Software Project Management under Uncertainties

Software Project Management with Heuristics and Biases

The problem associated with all the aforementioned methodologies lies in the estimation of project input variables: task durations, start and finish times, cost, resources, etc. If input uncertainties are inaccurately estimated, it will lead to inaccurate results regardless of the methodology of project scheduling. 

Tversky and Kahneman [14] have proposed that limitations in human mental processes cause people to employ various simplifying strategies to ease the burden of mentally processing information to make judgments and decisions. During the planning stage, software project managers rely on heuristics or rules of thumb to make estimations. Under many circumstances heuristics lead to predictably faulty judgments or cognitive biases. 
Following are short descriptions of some heuristics that affect the estimation of project variables for software project management. 

The availability heuristic [2,13] is a rule of thumb in which decision makers assess the probability of an event by the ease with which instances or occurrences can be brought to mind. For example, project managers sometimes estimate task duration based on similar tasks that have been previously completed. If they are making their judgment based on their most or least successful tasks, it can cause inaccurate estimation. 

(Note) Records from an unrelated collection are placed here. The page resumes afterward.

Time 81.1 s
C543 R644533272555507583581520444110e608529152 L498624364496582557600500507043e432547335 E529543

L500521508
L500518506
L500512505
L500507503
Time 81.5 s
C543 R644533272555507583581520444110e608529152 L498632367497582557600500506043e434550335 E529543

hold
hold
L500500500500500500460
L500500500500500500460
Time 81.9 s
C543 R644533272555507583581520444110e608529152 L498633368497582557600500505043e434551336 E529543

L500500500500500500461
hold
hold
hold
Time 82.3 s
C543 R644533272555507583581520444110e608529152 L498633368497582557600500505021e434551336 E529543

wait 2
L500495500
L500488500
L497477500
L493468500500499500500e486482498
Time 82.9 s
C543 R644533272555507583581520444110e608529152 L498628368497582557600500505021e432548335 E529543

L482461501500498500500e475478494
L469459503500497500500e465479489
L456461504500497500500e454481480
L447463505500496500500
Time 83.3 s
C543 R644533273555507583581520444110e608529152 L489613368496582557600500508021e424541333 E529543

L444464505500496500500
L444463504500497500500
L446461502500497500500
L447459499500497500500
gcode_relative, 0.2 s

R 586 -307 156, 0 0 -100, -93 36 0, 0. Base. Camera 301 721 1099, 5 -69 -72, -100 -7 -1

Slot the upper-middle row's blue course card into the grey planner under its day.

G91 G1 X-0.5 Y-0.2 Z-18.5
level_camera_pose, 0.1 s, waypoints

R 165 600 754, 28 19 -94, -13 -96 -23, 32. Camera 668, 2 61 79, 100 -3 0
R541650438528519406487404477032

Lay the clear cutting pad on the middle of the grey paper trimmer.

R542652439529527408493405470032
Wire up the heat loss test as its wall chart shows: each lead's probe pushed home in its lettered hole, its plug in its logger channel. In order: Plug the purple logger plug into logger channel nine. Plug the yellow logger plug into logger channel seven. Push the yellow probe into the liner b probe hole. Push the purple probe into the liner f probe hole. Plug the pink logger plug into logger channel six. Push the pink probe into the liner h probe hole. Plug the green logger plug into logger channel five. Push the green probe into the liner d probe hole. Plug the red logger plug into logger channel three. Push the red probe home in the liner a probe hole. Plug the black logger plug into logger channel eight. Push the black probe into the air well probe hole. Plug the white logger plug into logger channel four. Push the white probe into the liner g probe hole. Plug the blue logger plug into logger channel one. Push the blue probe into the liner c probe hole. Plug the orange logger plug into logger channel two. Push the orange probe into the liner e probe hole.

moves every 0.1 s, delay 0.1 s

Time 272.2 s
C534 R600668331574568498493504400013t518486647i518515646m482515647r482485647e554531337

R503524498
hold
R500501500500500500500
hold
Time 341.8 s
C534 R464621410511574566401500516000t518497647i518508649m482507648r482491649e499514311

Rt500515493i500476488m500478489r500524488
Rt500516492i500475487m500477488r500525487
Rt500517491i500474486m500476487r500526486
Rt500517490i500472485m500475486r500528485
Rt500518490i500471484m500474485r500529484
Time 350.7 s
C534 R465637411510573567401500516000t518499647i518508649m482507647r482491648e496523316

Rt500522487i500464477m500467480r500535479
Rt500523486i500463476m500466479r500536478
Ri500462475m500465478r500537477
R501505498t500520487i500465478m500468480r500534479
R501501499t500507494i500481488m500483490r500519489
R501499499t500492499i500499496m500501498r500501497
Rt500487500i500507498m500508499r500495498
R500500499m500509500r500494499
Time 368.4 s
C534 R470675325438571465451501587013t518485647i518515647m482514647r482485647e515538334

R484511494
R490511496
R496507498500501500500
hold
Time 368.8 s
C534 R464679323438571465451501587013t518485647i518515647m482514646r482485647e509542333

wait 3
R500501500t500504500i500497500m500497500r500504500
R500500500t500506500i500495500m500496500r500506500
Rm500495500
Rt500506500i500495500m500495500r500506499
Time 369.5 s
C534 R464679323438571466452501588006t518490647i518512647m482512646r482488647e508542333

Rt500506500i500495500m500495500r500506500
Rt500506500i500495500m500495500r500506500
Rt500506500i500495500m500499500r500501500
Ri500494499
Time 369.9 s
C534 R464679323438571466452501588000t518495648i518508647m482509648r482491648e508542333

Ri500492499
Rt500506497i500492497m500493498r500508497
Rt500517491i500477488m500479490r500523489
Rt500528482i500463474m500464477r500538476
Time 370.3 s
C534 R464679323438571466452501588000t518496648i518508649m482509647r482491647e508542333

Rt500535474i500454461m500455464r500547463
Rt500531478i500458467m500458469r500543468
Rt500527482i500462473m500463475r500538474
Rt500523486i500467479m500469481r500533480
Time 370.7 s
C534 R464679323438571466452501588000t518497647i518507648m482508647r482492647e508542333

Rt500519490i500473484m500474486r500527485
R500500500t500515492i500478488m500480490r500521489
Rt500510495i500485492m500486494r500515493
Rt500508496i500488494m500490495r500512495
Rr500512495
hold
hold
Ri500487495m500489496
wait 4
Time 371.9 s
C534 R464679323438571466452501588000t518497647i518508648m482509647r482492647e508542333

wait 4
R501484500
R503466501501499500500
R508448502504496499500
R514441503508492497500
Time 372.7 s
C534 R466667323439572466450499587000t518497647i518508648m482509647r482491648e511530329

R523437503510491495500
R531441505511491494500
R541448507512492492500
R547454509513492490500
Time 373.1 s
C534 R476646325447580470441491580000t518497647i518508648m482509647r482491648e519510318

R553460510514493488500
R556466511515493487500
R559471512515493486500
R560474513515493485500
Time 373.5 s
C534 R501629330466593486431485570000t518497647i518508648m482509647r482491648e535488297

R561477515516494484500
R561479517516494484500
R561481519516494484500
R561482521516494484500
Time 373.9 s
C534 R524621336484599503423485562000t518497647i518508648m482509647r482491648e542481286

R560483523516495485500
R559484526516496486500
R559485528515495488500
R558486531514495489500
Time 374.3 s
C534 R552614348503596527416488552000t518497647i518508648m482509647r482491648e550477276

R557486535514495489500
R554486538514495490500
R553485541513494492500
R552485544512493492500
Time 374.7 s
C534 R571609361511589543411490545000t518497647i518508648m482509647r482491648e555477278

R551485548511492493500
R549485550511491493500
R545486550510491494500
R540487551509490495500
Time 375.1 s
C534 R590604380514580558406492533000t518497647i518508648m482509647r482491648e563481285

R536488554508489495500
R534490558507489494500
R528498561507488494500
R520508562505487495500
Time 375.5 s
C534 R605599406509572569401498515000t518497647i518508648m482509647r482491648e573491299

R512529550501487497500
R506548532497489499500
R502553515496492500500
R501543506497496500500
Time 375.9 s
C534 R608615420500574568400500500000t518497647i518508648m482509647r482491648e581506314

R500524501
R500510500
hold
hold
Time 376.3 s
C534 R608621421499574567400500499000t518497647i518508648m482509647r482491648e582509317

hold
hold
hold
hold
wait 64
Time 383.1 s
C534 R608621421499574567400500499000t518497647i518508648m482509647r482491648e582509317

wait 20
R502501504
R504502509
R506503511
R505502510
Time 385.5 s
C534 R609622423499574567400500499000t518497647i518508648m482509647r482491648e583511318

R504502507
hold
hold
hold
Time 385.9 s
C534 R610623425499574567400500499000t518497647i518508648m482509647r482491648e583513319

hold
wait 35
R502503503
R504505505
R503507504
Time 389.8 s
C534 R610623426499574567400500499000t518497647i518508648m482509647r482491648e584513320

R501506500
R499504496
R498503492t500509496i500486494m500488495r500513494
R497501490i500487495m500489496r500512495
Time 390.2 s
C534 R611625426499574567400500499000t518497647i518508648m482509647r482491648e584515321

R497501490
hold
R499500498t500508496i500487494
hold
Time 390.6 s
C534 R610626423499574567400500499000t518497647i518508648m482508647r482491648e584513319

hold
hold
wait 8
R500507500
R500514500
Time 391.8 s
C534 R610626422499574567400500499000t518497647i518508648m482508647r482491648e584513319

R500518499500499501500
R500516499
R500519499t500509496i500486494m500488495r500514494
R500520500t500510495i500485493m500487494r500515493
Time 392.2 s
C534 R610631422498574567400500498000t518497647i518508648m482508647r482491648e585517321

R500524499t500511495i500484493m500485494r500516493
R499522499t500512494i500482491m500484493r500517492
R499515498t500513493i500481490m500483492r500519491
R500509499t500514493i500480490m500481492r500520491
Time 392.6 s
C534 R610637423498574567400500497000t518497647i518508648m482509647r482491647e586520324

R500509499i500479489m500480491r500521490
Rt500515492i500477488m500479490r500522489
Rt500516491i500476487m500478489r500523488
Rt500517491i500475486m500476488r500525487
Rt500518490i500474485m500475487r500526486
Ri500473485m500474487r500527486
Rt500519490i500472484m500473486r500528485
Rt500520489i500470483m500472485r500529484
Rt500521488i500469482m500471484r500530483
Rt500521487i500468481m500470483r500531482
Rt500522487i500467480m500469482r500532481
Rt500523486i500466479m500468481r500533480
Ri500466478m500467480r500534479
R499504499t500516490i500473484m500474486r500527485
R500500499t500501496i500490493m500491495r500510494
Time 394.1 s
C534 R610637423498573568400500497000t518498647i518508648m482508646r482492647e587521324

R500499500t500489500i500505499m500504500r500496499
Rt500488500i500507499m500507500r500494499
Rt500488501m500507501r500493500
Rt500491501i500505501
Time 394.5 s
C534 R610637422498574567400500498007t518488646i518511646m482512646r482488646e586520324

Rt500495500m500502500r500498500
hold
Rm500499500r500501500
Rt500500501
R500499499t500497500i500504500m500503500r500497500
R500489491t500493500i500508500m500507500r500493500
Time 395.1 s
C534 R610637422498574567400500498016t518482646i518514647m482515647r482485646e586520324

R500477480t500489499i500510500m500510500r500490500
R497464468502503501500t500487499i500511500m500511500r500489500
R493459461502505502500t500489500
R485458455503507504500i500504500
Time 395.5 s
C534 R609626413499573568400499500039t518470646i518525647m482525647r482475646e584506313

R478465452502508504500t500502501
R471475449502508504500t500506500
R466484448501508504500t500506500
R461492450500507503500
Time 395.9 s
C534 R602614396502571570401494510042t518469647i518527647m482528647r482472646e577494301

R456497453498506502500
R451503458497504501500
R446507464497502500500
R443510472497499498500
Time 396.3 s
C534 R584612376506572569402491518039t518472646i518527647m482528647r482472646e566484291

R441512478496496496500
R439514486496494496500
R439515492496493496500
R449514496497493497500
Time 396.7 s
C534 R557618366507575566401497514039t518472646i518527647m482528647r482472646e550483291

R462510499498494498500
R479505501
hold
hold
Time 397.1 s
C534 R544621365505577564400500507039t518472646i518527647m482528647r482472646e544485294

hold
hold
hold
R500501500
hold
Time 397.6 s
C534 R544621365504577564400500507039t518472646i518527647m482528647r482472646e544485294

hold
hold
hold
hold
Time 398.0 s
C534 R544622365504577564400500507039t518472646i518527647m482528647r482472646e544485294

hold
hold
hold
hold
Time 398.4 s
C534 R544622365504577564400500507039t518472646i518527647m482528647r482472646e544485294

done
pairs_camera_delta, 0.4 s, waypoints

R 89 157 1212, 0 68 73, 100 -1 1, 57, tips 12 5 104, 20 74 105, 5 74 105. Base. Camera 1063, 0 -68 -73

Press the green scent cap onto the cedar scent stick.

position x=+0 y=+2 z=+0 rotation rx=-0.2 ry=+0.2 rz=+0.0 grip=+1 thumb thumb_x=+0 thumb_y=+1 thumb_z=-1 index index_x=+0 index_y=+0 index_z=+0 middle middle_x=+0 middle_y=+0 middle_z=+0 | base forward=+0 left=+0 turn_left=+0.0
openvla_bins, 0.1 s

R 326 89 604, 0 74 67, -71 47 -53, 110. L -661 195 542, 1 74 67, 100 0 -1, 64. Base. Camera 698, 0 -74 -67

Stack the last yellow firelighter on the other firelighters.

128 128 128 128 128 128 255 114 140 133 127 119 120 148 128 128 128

The anchoring heuristic [14] refers to the human tendency to remain close to the initial estimate. For example, anchoring will lead to an overestimation of the success rate of the project with multiple phases because the chance of completion of each separate phase of the project can be an anchor in estimating the success rate for the whole project [9].

Judgments concerning the probability of a scenario are influenced by amount and nature of details in the scenario in a way that is unrelated to the actual likelihood of the scenario [12]. It is called the representativeness heuristic. This heuristic can lead to the “gambler’s fallacy” or belief that a positive event is overdue because a series of negative or undesirable events have already occurred. 

Decision makers can be exposed to many cognitive and motivational factors that can lead to biases in perceptions. This effect is often referred to as selective perception. For example, estimation of a task’s cost can be influenced by the intention to fit the task into the project’s budget. As a result, some of the project parameters can be overestimated.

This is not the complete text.